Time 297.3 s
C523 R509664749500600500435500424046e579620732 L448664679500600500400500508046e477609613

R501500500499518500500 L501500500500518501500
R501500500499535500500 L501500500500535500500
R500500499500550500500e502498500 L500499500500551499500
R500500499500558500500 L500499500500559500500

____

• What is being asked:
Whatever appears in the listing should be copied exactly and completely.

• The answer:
Time 297.3 s
C523 R509664749500600500435500424046e579620732 L448664679500600500400500508046e477609613

R501500500499518500500 L501500500500518501500
R501500500499535500500 L501500500500535500500
R500500499500550500500e502498500 L500499500500551499500
R500500499500558500500 L500499500500559500500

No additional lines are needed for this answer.